To: stockman_scott who wrote (73413)5/2/2010 11:42:12 PM
From: tejek  Read Replies (1) | Respond to of 149317
 
Big Wind Farm Off Cape Cod Gets Approval

By KATHARINE Q. SEELYE
Published: April 28, 2010

BOSTON — After nine years of regulatory review, the federal government gave the green light on Wednesday to the nation’s first offshore wind farm, a fiercely contested project off the coast of Cape Cod.

Opponents said they would continue to fight construction of the farm, known as Cape Wind, which would sprawl across 25 square miles of Nantucket Sound.

But the decision is expected to give a significant boost to the nascent offshore wind industry in the United States, which has lagged far behind Europe and China in harnessing the strong and steady power of ocean breezes to electrify homes and businesses.

“This will be the first of many projects up and down the Atlantic Coast,” Interior Secretary Ken Salazar said at a news conference here in the Massachusetts Statehouse with Gov. Deval Patrick, a Democrat and supporter of the venture, at his side.

In announcing the much-anticipated decision, Mr. Salazar hastened to add that he was requiring the developer, Cape Wind Associates, to take several steps to mitigate possibly adverse effects on the environment — including views from the Kennedy Compound National Historic Landmark, which overlooks Nantucket Sound.

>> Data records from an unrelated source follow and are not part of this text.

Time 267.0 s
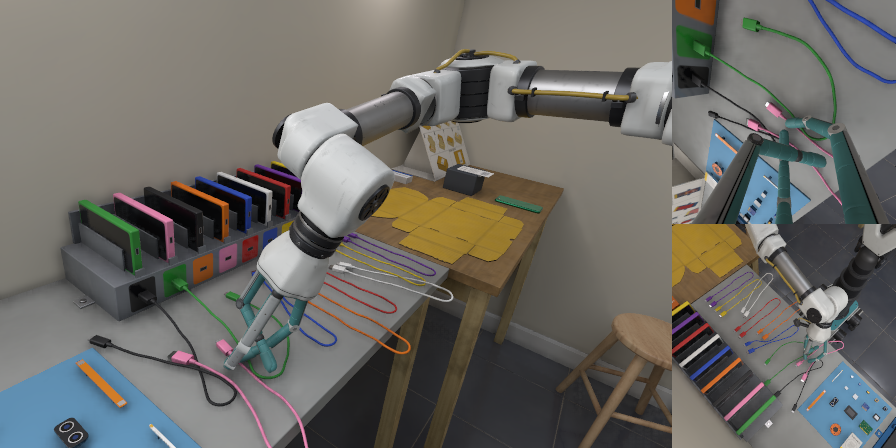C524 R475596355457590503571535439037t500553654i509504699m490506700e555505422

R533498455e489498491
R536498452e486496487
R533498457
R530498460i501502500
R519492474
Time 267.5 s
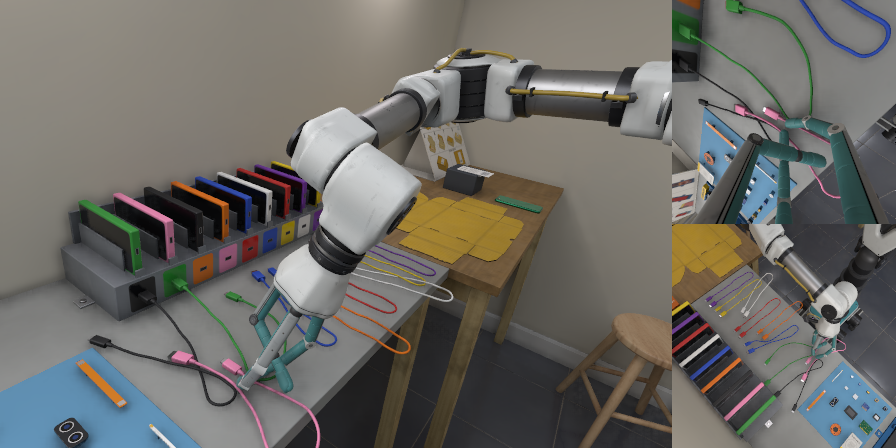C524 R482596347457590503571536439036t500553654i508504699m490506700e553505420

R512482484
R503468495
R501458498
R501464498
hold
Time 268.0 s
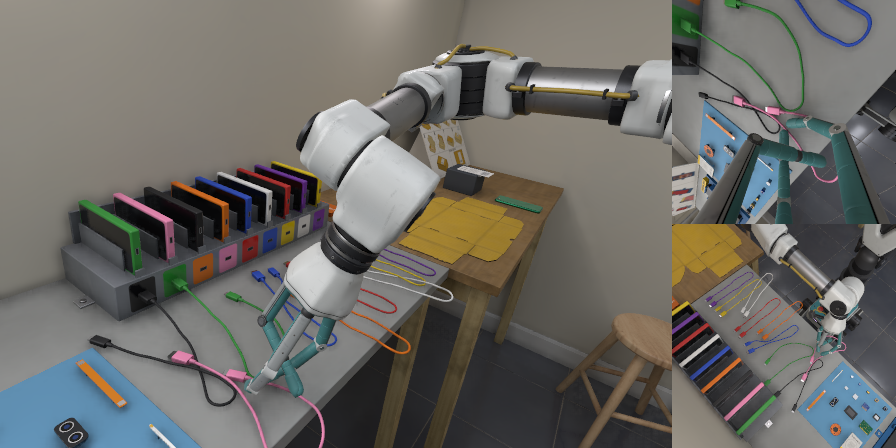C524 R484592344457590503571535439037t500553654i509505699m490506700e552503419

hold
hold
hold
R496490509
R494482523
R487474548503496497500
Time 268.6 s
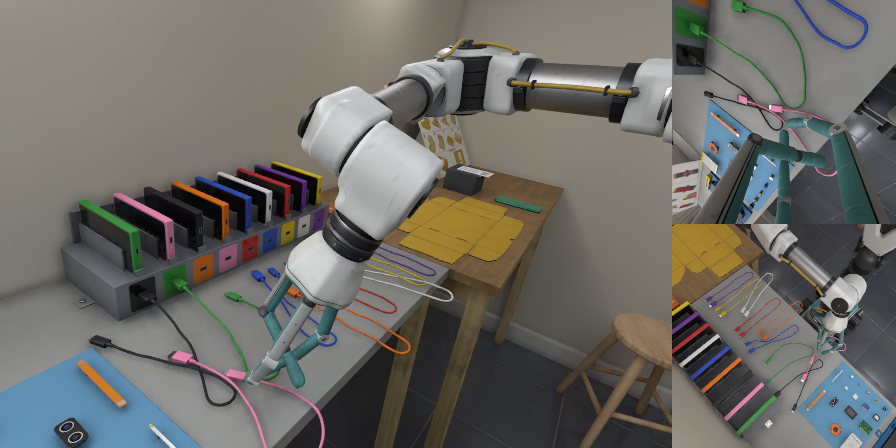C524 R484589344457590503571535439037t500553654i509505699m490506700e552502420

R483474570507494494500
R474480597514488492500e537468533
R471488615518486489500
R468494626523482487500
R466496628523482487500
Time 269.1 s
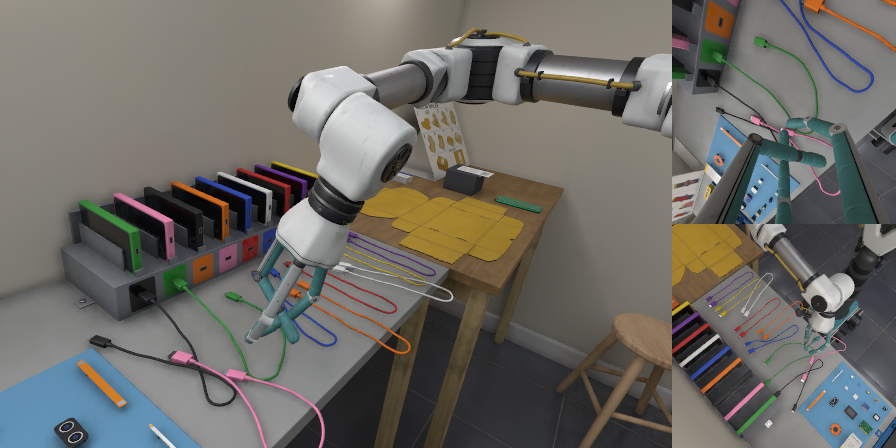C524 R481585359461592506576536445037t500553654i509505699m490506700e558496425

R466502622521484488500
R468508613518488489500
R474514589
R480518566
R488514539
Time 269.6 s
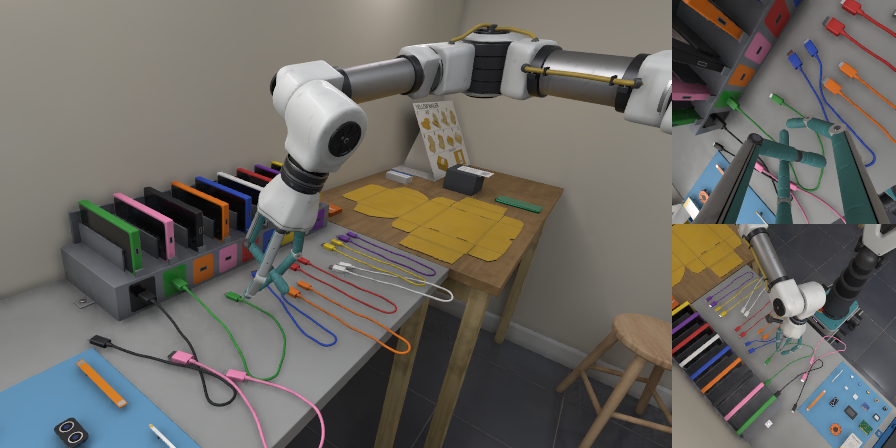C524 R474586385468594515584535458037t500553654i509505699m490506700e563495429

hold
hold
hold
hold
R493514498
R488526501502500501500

Those steps include adjusting the turbines’ color and configuration.


Opposition to the proposal from Senator Edward M. Kennedy, who died in August, had been a major thorn in the Obama administration’s side in advancing the project.

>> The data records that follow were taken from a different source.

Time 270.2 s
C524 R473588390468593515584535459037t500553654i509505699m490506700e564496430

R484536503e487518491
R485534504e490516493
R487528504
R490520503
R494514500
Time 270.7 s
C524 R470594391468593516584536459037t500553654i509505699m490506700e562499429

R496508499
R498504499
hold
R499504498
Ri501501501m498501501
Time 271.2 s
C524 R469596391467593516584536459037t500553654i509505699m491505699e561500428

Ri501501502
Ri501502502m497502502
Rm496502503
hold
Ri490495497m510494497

The Cape Wind farm would lie about 5.2 miles from the nearest shore, on the mainland, and about 13.8 miles from Nantucket Island. The tip of the highest blade of each turbine would reach 440 feet above the water.

The long-running struggle over the project underscores how divisive even a “clean” energy project can be in the United States.

Friends and foes have squared off over the impact it would have on nature, local traditions, property values and electricity bills; on the profits to be pocketed by a private developer; and even the urgency of easing the nation’s dependence on fossil fuels, a priority of the Obama administration.

Opponents argued that Cape Wind would create an industrial eyesore in a pristine area; supporters countered that it was worth sacrificing aesthetics for the longer-term goal of producing clean, renewable energy.

Developers say that Cape Wind will provide 75 percent of the power for Cape Cod, Nantucket and Martha’s Vineyard — the equivalent of that produced by a medium-size coal-fired plant. It would also reduce carbon dioxide emissions by the equivalent of taking 175,000 cars off the road, officials said, and provide 1,000 construction jobs.

The project has also made for some strange bedfellows. Cape Wind is backed by both Greenpeace and the United States Chamber of Commerce.


It has been opposed perhaps most prominently by members of the Kennedy family. Senator Kennedy was a longtime sailor on Nantucket Sound and fought the project up until he died.

In a nod to the concerns of the Kennedys — and presumably other property owners in the area — Mr. Salazar said he had ordered Cape Wind to limit the number of turbines to 130 instead of the initial 170, to move the farm farther away from Nantucket and to reduce its breadth to make it less visible from the Nantucket Historic District.

Mr. Salazar said that the turbines should also be painted off-white to reduce their contrast with the sea and sky while still remaining visible to birds and that their lights should be turned off during the day and dimmed more at night than originally planned.

Officials said Mr. Salazar had told them that he planned to call Victoria Reggie Kennedy, the senator’s widow, to discuss his decision.

Still, in Mr. Salazar’s assessment, the view from the Kennedy compound was not a big issue, and he noted that Nantucket was hardly an untouched landscape, with busy marine transport and fishing, and tall structures including communications equipment.

Mr. Kennedy’s nephew Robert F. Kennedy Jr., an environmental lawyer, could not be reached for comment on Wednesday. But he told FoxNews.com on Tuesday that Cape Wind was “a boondoggle of the worst kind.”

“It’s going to cost the people of Massachusetts $4 billion over the next 20 years in extra costs,” he said.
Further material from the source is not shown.